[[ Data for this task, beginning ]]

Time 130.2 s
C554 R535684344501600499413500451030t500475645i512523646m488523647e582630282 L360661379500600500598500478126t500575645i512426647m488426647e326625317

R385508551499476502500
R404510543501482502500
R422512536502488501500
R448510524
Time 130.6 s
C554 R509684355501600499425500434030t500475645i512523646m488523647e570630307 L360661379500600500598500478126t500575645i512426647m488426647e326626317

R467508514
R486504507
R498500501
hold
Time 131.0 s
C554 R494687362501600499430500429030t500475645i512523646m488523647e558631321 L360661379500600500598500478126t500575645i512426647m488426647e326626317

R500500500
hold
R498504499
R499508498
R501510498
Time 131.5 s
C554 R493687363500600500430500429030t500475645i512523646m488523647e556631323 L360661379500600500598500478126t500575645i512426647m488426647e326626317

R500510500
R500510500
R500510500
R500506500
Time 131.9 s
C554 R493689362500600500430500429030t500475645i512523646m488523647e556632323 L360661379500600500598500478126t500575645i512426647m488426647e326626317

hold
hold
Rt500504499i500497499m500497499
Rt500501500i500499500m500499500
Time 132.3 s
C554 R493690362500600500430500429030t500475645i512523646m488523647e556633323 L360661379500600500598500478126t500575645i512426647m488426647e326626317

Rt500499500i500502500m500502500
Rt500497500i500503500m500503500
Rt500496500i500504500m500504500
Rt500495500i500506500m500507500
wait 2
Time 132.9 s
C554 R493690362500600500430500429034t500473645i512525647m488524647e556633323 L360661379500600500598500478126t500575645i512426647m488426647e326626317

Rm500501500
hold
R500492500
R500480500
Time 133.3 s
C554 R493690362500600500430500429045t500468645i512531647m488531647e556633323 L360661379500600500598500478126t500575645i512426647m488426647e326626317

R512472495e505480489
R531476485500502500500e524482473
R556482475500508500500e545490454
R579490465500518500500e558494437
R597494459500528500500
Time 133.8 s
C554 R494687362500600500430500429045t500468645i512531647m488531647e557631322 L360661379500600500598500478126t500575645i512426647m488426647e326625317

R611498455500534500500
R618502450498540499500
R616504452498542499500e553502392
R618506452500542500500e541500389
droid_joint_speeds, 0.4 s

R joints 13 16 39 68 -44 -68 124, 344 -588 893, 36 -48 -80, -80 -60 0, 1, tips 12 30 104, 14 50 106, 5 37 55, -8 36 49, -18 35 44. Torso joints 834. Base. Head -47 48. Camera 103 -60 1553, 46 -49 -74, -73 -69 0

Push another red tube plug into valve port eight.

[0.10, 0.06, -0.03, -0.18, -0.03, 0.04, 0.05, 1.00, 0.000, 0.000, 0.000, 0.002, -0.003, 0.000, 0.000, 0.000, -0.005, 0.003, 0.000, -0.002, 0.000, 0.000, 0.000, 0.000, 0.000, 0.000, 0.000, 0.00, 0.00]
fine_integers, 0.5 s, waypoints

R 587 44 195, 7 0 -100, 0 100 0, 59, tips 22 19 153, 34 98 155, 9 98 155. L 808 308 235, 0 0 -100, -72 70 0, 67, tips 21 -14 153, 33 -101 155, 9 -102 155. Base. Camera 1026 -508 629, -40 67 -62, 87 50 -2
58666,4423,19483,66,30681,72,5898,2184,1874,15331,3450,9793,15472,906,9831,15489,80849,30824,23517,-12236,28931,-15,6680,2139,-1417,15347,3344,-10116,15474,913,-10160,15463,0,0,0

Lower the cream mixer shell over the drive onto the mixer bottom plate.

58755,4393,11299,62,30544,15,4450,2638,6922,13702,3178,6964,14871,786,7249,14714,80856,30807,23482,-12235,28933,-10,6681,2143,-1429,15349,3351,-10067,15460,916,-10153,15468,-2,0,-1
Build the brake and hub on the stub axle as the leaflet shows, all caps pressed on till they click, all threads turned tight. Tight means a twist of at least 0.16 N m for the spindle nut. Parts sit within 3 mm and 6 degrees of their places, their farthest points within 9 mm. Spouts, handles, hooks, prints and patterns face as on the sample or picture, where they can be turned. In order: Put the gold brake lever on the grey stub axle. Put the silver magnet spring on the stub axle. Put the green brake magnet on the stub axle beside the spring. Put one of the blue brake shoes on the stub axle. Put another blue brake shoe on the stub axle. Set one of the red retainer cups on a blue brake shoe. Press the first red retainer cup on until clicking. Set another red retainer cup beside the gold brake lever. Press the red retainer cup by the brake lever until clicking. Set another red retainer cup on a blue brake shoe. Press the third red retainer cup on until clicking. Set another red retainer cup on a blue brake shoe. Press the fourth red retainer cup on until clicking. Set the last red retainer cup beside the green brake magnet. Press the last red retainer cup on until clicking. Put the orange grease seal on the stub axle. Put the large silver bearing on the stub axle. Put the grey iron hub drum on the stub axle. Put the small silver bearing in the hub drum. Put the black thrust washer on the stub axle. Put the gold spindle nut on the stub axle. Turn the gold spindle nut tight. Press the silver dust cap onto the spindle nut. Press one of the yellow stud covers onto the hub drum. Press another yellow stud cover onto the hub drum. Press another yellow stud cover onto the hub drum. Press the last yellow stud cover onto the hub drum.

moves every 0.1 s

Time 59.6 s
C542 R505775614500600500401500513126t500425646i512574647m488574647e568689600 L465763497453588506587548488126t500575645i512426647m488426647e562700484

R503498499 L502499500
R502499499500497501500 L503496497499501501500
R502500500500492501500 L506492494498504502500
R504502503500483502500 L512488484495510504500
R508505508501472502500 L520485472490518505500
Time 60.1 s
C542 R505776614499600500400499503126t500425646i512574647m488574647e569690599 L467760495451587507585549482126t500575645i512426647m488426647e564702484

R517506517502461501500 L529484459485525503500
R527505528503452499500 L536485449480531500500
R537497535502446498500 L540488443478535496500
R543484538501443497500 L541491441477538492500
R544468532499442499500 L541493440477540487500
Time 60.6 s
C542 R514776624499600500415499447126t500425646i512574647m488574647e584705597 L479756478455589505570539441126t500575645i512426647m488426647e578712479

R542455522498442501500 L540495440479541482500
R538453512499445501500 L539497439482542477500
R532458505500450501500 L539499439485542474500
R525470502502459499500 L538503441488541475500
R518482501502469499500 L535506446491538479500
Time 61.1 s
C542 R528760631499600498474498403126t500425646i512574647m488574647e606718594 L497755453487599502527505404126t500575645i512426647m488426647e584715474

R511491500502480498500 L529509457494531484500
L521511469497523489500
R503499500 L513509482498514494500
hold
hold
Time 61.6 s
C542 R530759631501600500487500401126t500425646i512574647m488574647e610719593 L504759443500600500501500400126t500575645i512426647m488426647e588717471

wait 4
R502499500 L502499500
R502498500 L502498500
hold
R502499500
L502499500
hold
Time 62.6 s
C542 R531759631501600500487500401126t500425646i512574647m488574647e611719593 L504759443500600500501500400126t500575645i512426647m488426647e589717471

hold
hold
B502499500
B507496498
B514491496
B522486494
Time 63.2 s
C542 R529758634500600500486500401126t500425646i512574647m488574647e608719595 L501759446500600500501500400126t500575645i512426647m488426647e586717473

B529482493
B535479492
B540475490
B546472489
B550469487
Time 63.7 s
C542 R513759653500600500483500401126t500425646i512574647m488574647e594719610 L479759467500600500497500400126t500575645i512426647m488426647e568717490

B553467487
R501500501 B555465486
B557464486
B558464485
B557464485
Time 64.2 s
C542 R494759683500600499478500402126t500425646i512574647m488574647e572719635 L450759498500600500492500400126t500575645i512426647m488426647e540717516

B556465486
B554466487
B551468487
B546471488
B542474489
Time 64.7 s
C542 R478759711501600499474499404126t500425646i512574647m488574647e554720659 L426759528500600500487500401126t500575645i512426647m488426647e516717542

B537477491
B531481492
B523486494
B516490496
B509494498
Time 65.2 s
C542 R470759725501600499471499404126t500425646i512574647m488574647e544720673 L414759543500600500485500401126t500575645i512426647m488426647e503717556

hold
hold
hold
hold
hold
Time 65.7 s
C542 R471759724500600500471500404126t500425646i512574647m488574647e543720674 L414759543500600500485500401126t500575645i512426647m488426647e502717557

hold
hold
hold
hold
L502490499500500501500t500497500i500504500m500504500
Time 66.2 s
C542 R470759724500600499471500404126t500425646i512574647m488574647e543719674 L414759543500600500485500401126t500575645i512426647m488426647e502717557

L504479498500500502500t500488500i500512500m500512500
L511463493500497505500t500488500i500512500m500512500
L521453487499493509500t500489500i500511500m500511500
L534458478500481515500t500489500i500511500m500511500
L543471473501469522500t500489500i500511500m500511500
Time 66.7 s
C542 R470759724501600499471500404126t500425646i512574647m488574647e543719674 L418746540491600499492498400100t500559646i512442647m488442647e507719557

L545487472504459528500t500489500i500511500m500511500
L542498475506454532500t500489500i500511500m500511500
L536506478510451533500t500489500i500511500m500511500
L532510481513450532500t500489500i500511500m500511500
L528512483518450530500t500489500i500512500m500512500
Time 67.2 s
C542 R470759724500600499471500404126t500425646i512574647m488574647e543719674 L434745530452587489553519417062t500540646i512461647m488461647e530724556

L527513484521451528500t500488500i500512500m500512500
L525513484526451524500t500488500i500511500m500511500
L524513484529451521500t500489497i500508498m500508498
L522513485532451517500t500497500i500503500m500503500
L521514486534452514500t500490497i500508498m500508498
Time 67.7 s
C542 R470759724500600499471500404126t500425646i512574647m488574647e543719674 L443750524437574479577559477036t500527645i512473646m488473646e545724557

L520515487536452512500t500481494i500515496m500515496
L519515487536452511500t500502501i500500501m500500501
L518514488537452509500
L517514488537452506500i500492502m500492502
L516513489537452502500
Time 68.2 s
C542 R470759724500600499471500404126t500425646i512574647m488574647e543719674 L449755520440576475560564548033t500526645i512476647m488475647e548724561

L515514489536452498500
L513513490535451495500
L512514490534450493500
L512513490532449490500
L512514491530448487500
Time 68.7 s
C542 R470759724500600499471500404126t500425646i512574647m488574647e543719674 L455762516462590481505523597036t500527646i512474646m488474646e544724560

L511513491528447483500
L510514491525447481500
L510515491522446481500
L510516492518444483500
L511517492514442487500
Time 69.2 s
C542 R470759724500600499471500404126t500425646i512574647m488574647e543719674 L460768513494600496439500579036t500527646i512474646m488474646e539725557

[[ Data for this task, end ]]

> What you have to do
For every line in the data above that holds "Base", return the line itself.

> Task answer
R joints 13 16 39 68 -44 -68 124, 344 -588 893, 36 -48 -80, -80 -60 0, 1, tips 12 30 104, 14 50 106, 5 37 55, -8 36 49, -18 35 44. Torso joints 834. Base. Head -47 48. Camera 103 -60 1553, 46 -49 -74, -73 -69 0
R 587 44 195, 7 0 -100, 0 100 0, 59, tips 22 19 153, 34 98 155, 9 98 155. L 808 308 235, 0 0 -100, -72 70 0, 67, tips 21 -14 153, 33 -101 155, 9 -102 155. Base. Camera 1026 -508 629, -40 67 -62, 87 50 -2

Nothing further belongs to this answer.